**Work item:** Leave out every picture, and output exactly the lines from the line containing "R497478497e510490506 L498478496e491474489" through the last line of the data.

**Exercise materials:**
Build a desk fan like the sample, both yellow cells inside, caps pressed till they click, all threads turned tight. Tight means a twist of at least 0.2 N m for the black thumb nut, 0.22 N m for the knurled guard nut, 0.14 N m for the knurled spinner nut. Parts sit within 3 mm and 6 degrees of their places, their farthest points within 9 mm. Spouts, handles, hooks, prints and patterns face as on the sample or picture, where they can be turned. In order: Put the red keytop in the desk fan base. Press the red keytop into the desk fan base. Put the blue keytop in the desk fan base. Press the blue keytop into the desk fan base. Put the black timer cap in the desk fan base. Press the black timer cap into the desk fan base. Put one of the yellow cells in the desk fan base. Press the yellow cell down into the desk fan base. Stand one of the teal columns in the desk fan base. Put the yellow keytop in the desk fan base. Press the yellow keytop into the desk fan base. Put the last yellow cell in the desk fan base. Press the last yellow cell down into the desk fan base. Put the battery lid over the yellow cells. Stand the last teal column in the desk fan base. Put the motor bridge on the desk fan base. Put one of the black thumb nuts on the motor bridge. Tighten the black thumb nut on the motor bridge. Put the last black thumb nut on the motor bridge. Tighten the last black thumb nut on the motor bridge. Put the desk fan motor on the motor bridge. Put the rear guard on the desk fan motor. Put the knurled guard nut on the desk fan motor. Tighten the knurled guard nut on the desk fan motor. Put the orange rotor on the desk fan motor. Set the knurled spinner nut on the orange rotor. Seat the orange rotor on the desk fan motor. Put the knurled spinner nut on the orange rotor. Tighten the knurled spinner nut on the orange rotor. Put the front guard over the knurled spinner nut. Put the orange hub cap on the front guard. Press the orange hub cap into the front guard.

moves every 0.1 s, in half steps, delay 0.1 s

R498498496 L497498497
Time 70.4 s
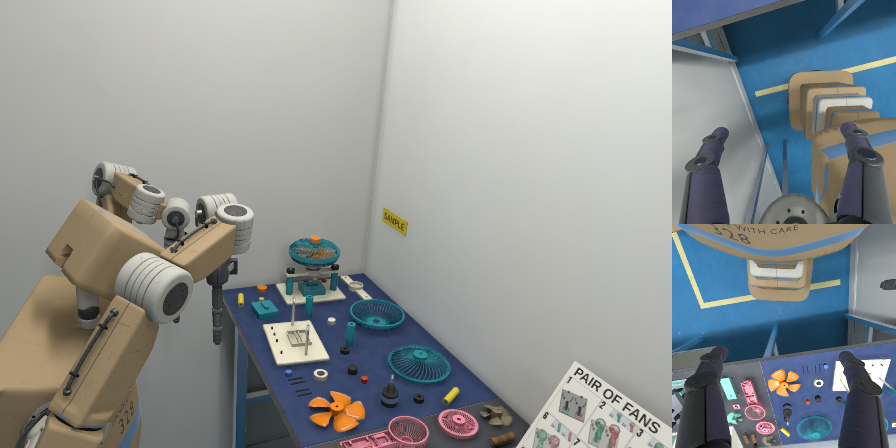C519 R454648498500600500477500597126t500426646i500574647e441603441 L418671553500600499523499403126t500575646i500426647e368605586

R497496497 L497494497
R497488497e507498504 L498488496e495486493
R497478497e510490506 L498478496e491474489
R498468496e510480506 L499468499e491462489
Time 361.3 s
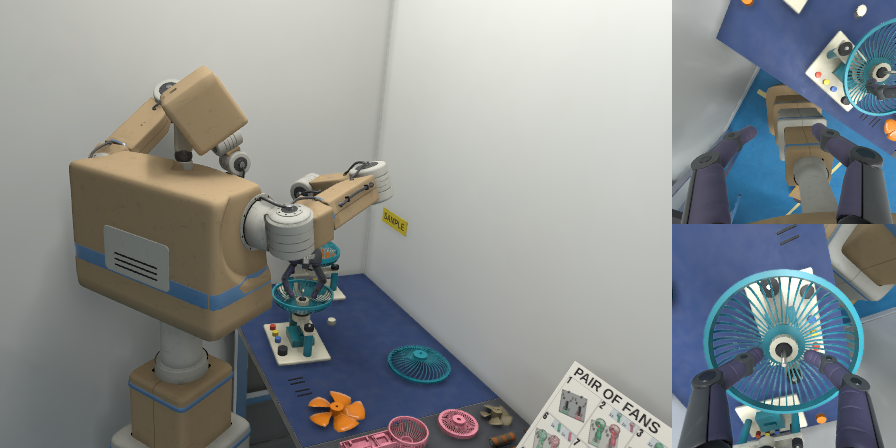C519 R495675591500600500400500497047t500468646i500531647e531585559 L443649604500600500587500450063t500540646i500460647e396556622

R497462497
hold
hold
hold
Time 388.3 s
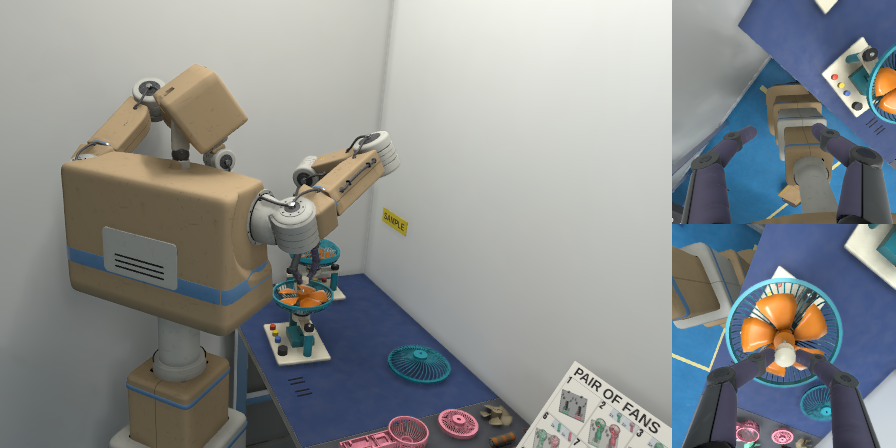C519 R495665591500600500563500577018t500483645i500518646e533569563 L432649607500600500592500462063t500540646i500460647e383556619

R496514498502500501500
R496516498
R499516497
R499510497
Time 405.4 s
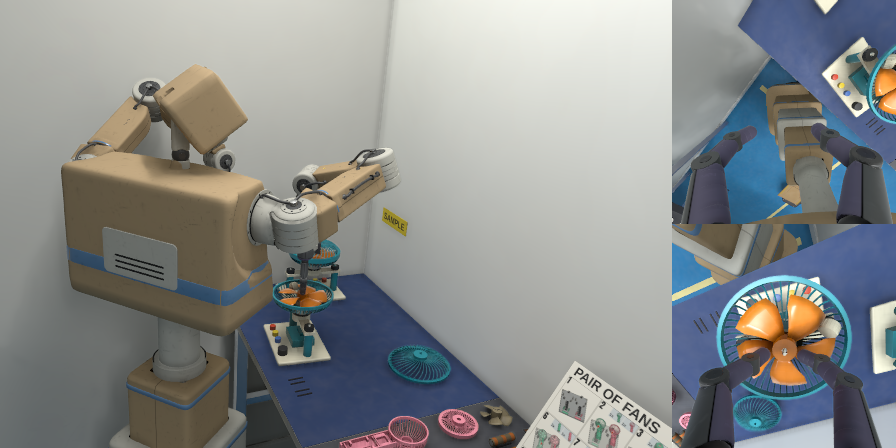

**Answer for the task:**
R497478497e510490506 L498478496e491474489
R498468496e510480506 L499468499e491462489
Time 361.3 s
C519 R495675591500600500400500497047t500468646i500531647e531585559 L443649604500600500587500450063t500540646i500460647e396556622

R497462497
hold
hold
hold
Time 388.3 s
C519 R495665591500600500563500577018t500483645i500518646e533569563 L432649607500600500592500462063t500540646i500460647e383556619

R496514498502500501500
R496516498
R499516497
R499510497
Time 405.4 s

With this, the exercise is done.